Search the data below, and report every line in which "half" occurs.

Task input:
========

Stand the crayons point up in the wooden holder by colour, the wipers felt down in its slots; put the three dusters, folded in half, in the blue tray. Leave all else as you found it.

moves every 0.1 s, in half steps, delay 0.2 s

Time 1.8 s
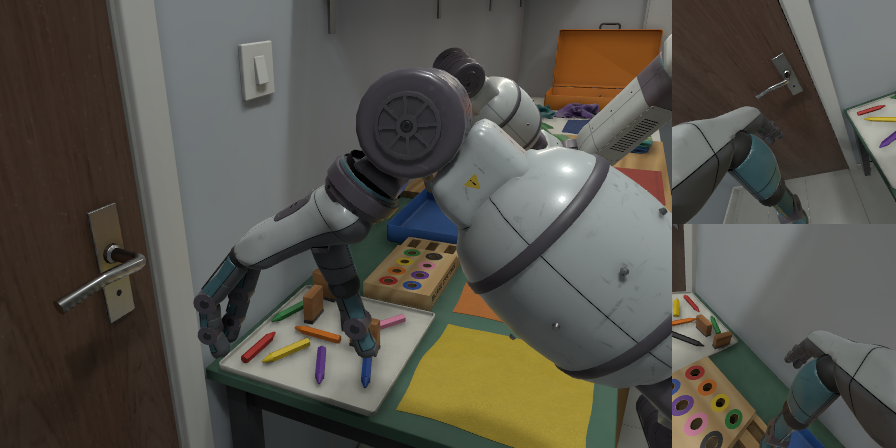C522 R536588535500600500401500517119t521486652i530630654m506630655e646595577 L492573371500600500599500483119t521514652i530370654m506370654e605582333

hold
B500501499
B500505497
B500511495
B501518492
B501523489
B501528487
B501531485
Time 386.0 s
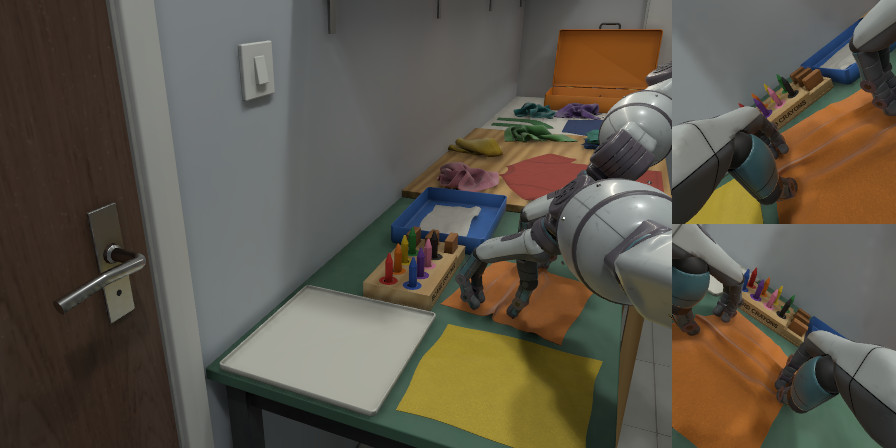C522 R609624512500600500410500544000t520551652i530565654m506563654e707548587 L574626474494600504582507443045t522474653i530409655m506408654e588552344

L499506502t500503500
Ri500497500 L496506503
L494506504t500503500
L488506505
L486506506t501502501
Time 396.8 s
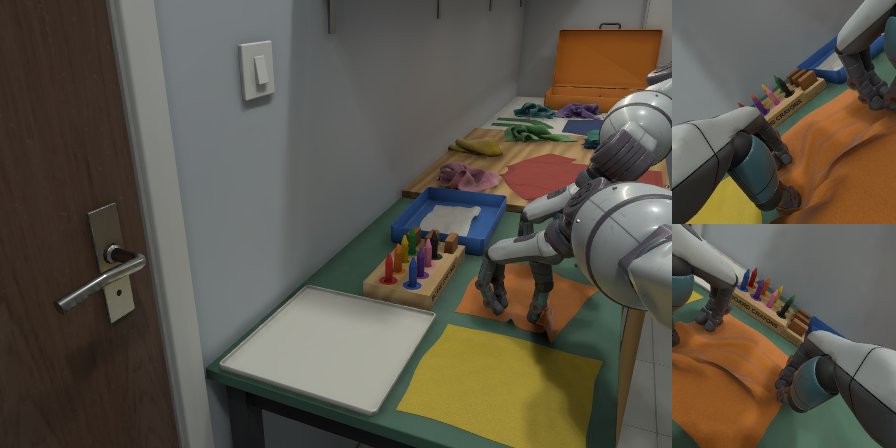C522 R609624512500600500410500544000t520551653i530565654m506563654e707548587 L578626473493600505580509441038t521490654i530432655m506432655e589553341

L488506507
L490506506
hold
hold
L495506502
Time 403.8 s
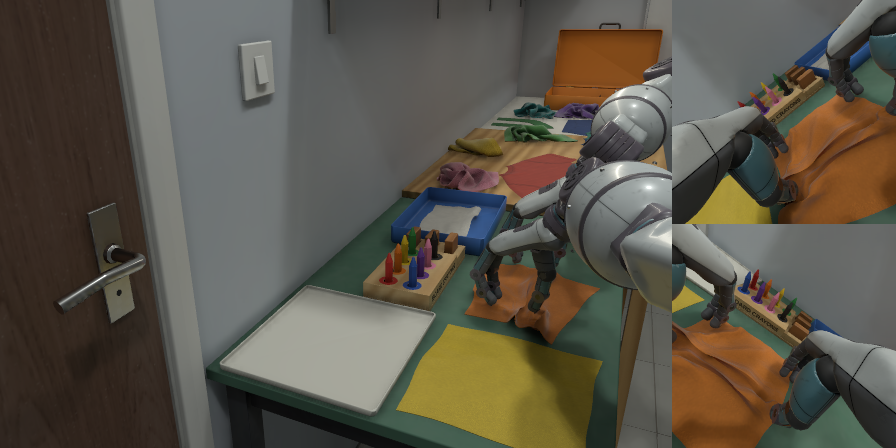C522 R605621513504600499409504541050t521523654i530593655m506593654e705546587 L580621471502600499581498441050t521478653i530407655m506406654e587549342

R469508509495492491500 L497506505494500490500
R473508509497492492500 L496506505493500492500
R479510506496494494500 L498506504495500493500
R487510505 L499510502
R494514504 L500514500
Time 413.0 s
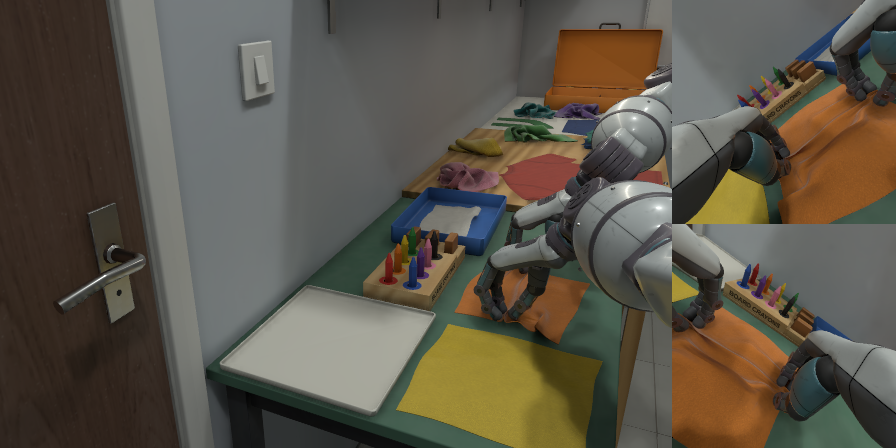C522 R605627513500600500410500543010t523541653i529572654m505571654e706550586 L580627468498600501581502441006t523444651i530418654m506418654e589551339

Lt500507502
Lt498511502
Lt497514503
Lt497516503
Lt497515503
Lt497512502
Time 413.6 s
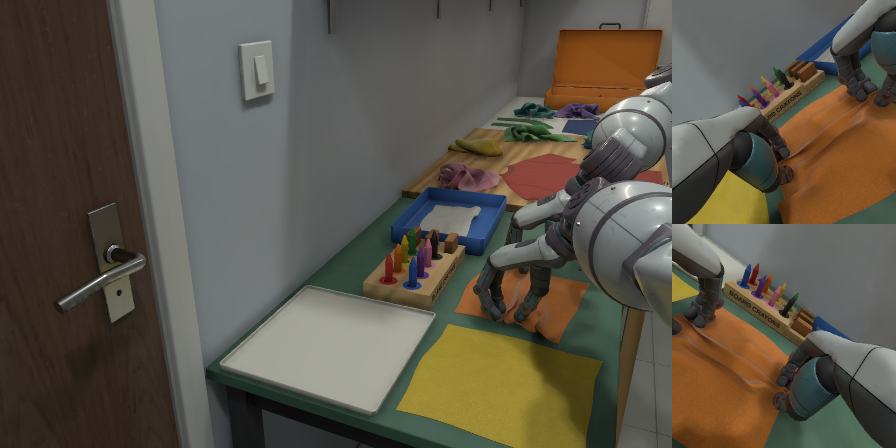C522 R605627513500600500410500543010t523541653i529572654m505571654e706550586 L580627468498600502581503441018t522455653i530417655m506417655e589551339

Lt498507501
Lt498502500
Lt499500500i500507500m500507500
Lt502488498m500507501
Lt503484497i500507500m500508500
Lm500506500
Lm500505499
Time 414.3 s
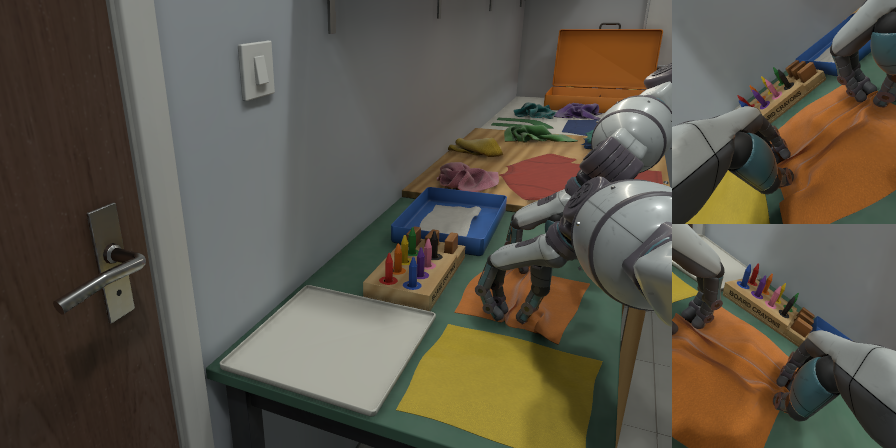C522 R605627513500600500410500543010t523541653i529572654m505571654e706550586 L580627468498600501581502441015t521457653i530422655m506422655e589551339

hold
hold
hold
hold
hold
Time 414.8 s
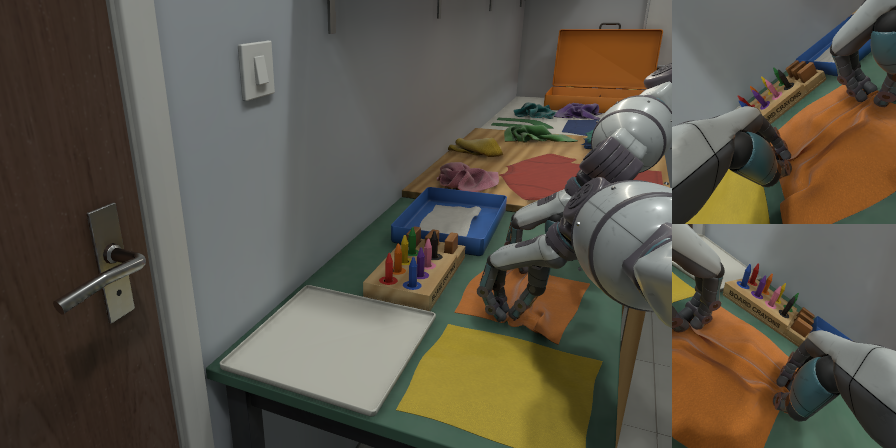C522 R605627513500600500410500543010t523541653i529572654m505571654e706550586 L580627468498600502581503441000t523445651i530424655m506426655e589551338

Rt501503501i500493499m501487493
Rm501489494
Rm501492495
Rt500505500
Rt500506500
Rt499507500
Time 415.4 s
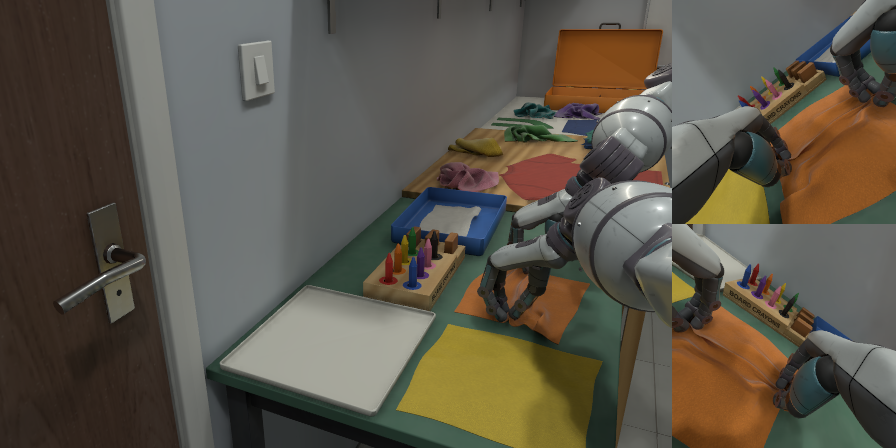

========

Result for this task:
Stand the crayons point up in the wooden holder by colour, the wipers felt down in its slots; put the three dusters, folded in half, in the blue tray. Leave all else as you found it.
moves every 0.1 s, in half steps, delay 0.2 s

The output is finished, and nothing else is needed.